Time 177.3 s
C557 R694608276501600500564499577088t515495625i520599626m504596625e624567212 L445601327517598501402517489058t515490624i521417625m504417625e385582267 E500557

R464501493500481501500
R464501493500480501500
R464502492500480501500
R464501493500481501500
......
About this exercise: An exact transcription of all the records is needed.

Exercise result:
Time 177.3 s
C557 R694608276501600500564499577088t515495625i520599626m504596625e624567212 L445601327517598501402517489058t515490624i521417625m504417625e385582267 E500557

R464501493500481501500
R464501493500480501500
R464502492500480501500
R464501493500481501500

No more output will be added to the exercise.